Antusias para pengunjung Plaza Ambarrukmo makin meningkat untuk menyaksikan gelaran Jogja Fashion Festival 2018 pada hari kedua, Sabtu, 24 Maret 2018. Masih sama dengan hari sebelumnya, JFF 2018 yang mengambil tema besar “Mixology” ini dibagi menjadi dua sesi, dan masing-masing sesi memiliki tema tersendiri.
Hari kedua JFF 2018 dibuka dengan sesi “Young & Feist”. Sesi ini ditujukan untuk generasi muda masa kini yang lebih dinamis dan punya kepribadian besar. Sebanyak 12 karya dari desainer dan tenant ditampilkan pada sesi yang koleksinya kebanyakan didominasi oleh gaya urban.
Foto: Desainer Lima lewat koleksi @limaniac yang bertema “Earth Heart” mengajak insan muda untuk menjaga bumi tercinta.
Sesi ini diawali dengan koleksi @limaniac karya desainer Muhammad Luthfi Majid atau dikenal dengan nama Lima. Dengan tajuk “Earth Heart” yang terinspirasi dari Earth Hour yang digagas WWF, tampilan koleksi @limaniac didominasi dengan gaya sporty dan urban yang nyaman. Menurut Lima, ia ingin mengajak para generasi muda untuk lebih peduli dengan lingkungan demi kelangsungan bumi. Ajakan ini terpancar lewat detail-detail printing koleksinya yang mengetengahkan kampanye selamatkan bumi.
Lima menjelaskan lebih lanjut bahwa bahan-bahan yang digunakan di ataranya yaitu fleece polyester yang ramah lingkungan. Selain itu, detail yang ditampilkan menggunakan pewarnaan alam sebagai bentuk tanggungjawab atas kampanye tersebut. Koleksi sebanyak delapan piece yang terdiri dari 4 look untuk pria dan 4 look untuk perempuan, ini didominasi dengan warna hitam, biru dan hijau sebagai refleksi dari hemat energy, kesejahteraan dan kesuburan.

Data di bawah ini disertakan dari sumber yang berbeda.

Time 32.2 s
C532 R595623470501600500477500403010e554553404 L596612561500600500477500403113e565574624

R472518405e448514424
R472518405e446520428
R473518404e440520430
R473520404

Selain Lima, desainer lain yang tampil pada sesi pertama bertema Young & Feist adalah Linna Emmanuella lewat labelnya BeaChic. Parade fashion pun dilanjutkan dengan koleksi dari beberapa tenant dari Plaza Ambarrukmo, seperti Puma, Centro hingga J Rep.
Pada sesi kedua, tema “Ethnique Rhapsody” diketengahkan, dengan menampilkan tenun dan kain-kain nusantara. Malam itu, desainer Sofie mencuri perhatian lewat 16 koleksinya yang bertajuk “Dystopia” yang penuh dengan unsur-unsur etnik nusantara. Menurut Sofie, Dystopia yang merupakan lawan kata dari Utopia, memiliki makna masa depan yang lebih baik dari masa kini. Sofie ingin memasukkan berbagai budaya Indonesia tak hanya lewat motifnya, namu juga potongan-potongan yang unik dan tak terduga.

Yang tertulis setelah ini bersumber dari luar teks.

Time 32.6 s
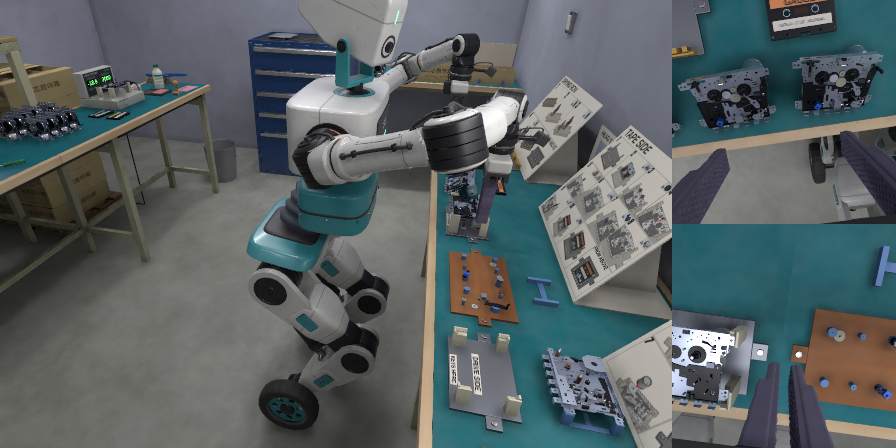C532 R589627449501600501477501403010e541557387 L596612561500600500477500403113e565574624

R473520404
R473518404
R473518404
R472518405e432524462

Foto: Sofie menampilkan koleksi yang banyak menggunakan tenun Roso yang didominasi warna-warna gelap.
Sofie juga menampilkan beberapa koleksi ready to wear nya yang lebih deluxe buat mereka yang ingin sesuatu yang baru. Koleksi Sofie kali ini juga banyak menggunakan bahan tenun Roso yang didominasi warna-warna gelap, seperti hitam, abu-abu, dan biru gelap.
Sebagian besar koleksi yang ditampilkan para desainer pada sesi kedua ini, banyak menggunakan tenun dari berbagai daerah di nusantara. Bahan ini dibuat menjadi koleksi dress yang cantk untuk acara-acara formal, hingga ready to wear untuk kegiatan sehari-hari.